The researchers also synthesized a “defanged” version of the compound called 11beta-dipropyl, which does not include any direct DNA-damaging ability and could potentially be safer for use in humans. They tested this compound in the early-onset model of PKD and found that it was as effective as 11beta-dichloro.
In all of the experiments, healthy kidney cells did not appear to be affected by the treatment. That’s because healthy cells are able to withstand a small increase in oxidative stress, unlike the diseased cells, which are highly susceptible to any new disturbances, the researchers say. In addition to restoring kidney function, the treatment also ameliorated other clinical features of ADPKD; biomarkers for tissue inflammation and fibrosis were decreased in the treated mice compared to the control animals.
The results also suggest that in patients, treatment with 11beta compounds once every few months, or even once a year, could significantly delay disease progression, and thus avoid the need for continuous, burdensome antiproliferative therapies such as tolvaptan.
“Based on what we know about the cyst growth paradigm, you could in theory treat patients in a pulsatile manner — once a year, or perhaps even less often — and have a meaningful impact on total kidney volume and kidney function,” Sorin Fedeles says.
The researchers now hope to run further tests on 11beta-dipropyl, as well as develop ways to produce it on a larger scale.
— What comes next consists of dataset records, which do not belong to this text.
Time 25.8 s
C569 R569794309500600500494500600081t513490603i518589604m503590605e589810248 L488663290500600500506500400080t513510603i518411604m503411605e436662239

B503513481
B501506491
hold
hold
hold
They also plan to explore related compounds that could be good drug candidates for PKD.
Other MIT authors who contributed to this work include Research Scientist Nina Gubina, former postdoc Sakunchai Khumsubdee, former postdoc Denise Andrade, and former undergraduates Sally S. Liu ’20 and co-op student Jake Campolo. The research was funded by the PKD Foundation, the U.S. Department of Defense, the National Institutes of Health, and the National Institute of Environmental Health Sciences through the Center for Environmental Health Sciences at MIT.